For decades, efforts toward overcoming the limitations of conventional prostheses have been made through improving the materials and manufacturing methods used.[14],[15] Furthermore, the introduction of digital systems has led to expected effects that can even change the fundamental design of the prosthesis. Studies that have changed the designs of prostheses include marginal fit studies of two different margin designs, such as that by Handal,[16] the study of a zirconia-based ceramic with a stable design applied to a stress concentration area,[17] a design improvement study of dental restorations with a composite interlayer added,[18] and an evaluation of prosthesis quality according to the preparation design;[19] however, few studies have altered the design of the prosthesis itself. Parthasarathy proposed a patient-specific porous titanium craniofacial implant design that considered both esthetic and functional requirements while having ideal porosity and desired density through porosity, but there were differences between this study and the prostheses applied.[20]

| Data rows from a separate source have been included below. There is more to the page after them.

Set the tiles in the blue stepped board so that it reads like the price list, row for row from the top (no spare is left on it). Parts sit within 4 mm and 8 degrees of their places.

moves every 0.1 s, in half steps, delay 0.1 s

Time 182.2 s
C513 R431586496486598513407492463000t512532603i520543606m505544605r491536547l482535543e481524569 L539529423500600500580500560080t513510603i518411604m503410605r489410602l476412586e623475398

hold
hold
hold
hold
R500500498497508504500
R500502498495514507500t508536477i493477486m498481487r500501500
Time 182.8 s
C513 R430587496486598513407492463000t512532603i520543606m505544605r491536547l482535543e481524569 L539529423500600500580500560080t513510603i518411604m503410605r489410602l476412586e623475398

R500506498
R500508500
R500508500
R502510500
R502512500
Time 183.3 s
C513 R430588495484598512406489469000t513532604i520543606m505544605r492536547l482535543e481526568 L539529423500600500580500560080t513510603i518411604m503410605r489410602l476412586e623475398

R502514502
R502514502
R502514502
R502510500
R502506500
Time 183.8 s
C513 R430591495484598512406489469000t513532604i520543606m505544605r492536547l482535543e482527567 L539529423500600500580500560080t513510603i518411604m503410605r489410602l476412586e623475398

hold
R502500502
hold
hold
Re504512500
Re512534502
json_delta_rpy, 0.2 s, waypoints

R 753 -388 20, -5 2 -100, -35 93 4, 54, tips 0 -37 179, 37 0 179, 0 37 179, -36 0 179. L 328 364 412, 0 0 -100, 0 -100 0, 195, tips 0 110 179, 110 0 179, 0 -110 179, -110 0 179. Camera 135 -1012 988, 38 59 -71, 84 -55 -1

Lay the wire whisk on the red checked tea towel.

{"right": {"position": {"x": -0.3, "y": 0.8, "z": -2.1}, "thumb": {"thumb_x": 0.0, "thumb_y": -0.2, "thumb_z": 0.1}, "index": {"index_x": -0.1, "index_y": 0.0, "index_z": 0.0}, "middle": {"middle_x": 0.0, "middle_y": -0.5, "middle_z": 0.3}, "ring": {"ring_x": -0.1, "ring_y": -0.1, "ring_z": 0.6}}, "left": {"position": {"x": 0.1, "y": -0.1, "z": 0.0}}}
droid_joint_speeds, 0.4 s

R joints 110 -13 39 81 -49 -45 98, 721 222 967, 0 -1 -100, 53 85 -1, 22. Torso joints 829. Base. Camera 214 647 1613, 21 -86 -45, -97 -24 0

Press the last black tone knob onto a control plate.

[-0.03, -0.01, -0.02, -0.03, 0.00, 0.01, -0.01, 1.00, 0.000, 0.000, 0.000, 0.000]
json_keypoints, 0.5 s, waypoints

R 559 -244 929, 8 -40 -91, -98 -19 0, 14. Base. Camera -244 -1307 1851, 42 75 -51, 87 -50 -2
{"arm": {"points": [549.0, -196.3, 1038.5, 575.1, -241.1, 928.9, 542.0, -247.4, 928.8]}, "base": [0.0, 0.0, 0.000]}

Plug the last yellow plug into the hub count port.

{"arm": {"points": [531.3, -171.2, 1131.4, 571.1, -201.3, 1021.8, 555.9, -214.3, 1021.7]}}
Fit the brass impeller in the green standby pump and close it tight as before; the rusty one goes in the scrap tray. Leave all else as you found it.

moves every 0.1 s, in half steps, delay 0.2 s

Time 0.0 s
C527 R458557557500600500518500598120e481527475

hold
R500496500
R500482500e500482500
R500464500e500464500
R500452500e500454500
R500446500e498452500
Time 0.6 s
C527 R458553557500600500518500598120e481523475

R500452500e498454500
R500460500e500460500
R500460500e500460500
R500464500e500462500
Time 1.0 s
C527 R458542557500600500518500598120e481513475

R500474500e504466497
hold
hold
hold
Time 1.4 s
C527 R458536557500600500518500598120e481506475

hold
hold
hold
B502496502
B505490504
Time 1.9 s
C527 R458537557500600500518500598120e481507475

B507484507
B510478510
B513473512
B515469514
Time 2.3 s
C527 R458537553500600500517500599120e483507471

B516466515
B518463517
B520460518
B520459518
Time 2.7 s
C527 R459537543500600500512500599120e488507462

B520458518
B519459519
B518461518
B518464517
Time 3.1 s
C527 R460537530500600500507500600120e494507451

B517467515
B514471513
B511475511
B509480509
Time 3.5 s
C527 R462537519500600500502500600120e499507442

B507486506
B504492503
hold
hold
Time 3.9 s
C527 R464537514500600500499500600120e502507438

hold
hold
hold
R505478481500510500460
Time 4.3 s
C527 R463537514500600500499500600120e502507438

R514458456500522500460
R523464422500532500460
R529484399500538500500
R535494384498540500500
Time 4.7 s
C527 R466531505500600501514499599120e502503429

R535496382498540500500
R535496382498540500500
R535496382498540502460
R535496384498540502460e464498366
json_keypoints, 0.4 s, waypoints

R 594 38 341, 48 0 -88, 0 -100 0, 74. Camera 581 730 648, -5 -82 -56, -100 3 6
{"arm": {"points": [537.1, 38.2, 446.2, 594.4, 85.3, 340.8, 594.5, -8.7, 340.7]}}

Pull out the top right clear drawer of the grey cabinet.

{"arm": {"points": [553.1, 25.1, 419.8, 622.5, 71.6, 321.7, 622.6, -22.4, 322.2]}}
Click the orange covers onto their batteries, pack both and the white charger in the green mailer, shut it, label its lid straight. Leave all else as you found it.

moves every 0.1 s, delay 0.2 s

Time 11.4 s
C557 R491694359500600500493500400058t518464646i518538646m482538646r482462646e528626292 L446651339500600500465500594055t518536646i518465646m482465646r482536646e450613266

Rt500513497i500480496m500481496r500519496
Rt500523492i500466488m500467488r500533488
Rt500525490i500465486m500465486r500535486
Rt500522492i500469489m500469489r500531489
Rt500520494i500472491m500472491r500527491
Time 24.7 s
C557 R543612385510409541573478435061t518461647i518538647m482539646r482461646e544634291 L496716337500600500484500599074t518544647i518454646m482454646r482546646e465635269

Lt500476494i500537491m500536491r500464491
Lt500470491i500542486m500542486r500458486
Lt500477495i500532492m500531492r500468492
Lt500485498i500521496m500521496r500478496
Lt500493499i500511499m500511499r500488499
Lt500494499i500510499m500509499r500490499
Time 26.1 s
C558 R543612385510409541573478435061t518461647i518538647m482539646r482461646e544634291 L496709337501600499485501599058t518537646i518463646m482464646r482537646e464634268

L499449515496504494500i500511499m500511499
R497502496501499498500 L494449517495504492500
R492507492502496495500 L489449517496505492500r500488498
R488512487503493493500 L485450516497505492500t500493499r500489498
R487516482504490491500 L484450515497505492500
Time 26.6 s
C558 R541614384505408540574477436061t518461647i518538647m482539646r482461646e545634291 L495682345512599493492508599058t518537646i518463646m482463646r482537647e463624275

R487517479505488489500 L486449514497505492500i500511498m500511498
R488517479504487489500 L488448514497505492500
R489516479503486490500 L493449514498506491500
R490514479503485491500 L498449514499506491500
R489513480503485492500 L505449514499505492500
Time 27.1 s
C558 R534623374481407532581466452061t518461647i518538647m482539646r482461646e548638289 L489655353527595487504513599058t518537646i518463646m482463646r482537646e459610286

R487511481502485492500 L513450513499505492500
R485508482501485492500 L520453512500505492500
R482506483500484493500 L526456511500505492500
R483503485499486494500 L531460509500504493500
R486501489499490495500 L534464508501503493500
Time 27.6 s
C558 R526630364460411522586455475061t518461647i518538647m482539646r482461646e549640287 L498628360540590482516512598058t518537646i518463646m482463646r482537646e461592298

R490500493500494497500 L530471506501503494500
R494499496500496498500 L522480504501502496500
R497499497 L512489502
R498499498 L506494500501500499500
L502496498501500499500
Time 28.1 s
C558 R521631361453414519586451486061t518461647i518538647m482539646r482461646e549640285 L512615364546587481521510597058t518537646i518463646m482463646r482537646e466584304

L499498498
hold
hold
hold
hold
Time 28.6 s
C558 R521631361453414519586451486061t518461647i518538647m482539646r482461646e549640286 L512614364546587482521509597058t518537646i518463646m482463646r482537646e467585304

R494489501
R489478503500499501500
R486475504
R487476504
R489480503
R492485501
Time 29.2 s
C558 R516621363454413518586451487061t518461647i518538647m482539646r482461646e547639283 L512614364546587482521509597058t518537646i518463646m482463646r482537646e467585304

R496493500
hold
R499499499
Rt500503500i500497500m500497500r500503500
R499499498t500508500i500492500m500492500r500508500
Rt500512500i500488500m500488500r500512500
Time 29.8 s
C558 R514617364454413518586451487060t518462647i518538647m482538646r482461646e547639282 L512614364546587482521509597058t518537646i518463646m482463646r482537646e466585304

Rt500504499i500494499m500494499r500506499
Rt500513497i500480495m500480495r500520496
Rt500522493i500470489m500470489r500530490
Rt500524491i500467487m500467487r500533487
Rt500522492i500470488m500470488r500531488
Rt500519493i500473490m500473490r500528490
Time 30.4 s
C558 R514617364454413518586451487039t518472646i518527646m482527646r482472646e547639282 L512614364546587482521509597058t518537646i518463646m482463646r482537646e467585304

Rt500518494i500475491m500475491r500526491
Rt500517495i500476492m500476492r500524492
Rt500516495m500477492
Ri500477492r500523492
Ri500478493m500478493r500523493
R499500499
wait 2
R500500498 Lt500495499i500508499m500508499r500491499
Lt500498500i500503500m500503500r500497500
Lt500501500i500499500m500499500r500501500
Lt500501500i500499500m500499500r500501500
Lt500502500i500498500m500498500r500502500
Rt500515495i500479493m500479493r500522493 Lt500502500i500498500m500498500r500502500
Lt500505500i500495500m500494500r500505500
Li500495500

In this study, a new prosthesis design is proposed using CAD and the lamination method and evaluated as to whether or not it is clinically applicable. Evaluation of the various parts is crucial for applying the newly developed prosthesis in clinical practice. In general, metal–ceramic restorations are evaluated for biocompatibility, esthetics, fracture resistance, and marginal fit.[21],[22] Among them, the internal fit affects the maintenance and support of the prosthesis, such that if the space of the inner adhesive is excessive, problems such as fracture or drop may occur, and if it is too small, the mounting of the prosthesis may be incomplete. Such incompatibility leads to marginal leakage, and as the marginal leakage increases, complex problems occur, leading to failure of the restoration. Methods for measuring the marginal fit have also been studied extensively. Sorensen[23] suggested the direct observation, cutting observation, evaluation method involving impression and visual observation by probe, and Molin and Karlsson[24] used the silicone replica technique, which allows for repeated measurements without needing to cut the prosthesis. In this study, the silicone duplication method was used to measure the fit of various parts of the inner surface of the prosthesis.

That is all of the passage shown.